Ответственная, порядочная, талантливая, блестящий специалист в своей области –
и в то же время маленькая одинокая женщина, нуждающаяся в любви и заботе. И как
бы она ни вознамерилась с ним бороться, Лайам хотел стать тем, кто даст ей эту
заботу и любовь. Сколько бы времени на это ни ушло!
Глава 7
На другое утро в своем кабинете Саша была тиха и задумчива.
Она долго сидела за столом, смотрела на бумаги, разложенные перед ней, и словно
их не видела. Она думала о Лайаме, о том, какие это были счастливые выходные и
одновременно о том, как глупо было вообще позволять себе быть с ним. Она ни на
миг не сомневалась, что, если так и дальше будет продолжаться, кому-то придется
испытать новые страдания. И скорее всего – ей. А может, и ему. Но она рисковала
больше.
Саша в задумчивости смотрела в окно, когда вошла Эжени.
– Саша, – неуверенно начала она, – тебе
посылка. Не знаю, как с ней поступить.
«Скорее всего, это картины от кого-то из художников», –
решила Саша. Те из них, кто жил в Европе, всегда присылали свои работы в Париж,
а отсюда она уже отправляла их в Нью-Йорк, если выставлять предстояло там.
– Положи туда же, где все работы, присланные на прошлой
неделе, – рассеянно проговорила Саша. – Первого февраля все отправим
в Нью-Йорк. Только сверь со списком, вдруг это что-то для местной экспозиции.

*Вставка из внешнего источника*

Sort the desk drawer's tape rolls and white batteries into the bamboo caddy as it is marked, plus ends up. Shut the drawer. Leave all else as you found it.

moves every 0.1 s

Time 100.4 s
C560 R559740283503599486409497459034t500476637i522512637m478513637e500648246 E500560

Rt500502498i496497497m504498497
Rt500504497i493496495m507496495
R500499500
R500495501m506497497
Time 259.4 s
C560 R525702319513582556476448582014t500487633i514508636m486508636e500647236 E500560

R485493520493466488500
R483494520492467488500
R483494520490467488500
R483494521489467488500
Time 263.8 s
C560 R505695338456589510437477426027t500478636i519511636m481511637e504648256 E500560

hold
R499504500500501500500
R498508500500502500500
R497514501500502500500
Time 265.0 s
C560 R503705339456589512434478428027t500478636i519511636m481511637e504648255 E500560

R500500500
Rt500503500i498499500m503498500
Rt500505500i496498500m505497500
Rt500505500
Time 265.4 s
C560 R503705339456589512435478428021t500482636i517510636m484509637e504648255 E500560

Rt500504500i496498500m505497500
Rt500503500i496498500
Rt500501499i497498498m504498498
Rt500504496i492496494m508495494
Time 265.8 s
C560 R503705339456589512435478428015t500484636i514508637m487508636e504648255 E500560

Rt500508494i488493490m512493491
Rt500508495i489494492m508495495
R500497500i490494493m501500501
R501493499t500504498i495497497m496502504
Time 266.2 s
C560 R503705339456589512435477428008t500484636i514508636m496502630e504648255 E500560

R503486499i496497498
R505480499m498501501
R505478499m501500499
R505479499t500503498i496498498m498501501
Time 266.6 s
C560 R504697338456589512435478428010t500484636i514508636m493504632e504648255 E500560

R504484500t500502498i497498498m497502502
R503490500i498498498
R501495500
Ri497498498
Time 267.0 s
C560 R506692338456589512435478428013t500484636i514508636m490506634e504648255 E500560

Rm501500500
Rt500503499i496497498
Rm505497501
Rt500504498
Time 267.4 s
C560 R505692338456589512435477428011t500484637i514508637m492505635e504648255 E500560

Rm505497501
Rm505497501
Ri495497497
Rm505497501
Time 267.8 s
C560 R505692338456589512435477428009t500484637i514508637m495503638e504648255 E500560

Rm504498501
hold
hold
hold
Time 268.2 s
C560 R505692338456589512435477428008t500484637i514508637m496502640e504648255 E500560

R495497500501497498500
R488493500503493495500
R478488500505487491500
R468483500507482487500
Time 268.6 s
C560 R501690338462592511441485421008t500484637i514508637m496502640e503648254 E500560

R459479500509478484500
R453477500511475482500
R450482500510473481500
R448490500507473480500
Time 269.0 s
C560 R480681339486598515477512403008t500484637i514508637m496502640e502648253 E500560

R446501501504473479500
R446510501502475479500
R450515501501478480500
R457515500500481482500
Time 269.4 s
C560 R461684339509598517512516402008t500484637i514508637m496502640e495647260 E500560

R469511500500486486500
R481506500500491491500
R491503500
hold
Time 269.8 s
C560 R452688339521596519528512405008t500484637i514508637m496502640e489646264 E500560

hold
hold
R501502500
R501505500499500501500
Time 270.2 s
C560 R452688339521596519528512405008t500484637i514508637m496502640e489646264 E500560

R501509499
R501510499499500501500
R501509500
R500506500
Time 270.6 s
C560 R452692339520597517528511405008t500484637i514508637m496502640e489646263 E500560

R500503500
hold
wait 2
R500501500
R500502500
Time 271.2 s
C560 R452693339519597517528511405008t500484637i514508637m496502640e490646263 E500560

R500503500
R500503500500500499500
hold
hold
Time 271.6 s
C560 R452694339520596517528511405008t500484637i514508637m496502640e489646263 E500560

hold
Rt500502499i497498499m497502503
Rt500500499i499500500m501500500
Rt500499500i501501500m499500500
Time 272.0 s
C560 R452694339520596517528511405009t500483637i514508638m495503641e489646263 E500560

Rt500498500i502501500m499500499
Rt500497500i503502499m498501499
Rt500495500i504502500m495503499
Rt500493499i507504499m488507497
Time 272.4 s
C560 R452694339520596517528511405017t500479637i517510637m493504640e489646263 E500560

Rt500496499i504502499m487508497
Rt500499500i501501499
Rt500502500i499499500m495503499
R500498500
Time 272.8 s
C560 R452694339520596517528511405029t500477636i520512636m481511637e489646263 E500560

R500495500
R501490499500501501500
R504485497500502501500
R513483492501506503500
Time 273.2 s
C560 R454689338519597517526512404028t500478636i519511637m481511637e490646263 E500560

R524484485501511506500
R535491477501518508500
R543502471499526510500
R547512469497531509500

– Мне кажется, отправлять в Нью-Йорк ее точно не
стоит, – смутилась Эжени. Иногда Саша ее пугала, особенно в последнее
время. А как она отнесется к этой посылке, вообще трудно было сказать.
– Ради бога, Эжени, оставь эту таинственность! Что в
посылке?
– Принести?
– Если она не распакована, то не надо. Я не хочу
превращать свой кабинет в подсобку. Сначала вскрой упаковку в экспедиции. Я
потом посмотрю. – Эжени продолжала стоять со смущенным видом. Саша
начинала не на шутку сердиться. – Хорошо, неси. Потом уборщицу
позовем. – Было видно, что секретарша считает необходимым вручить посылку
Саше в руки, и та уже начинала подозревать подвох.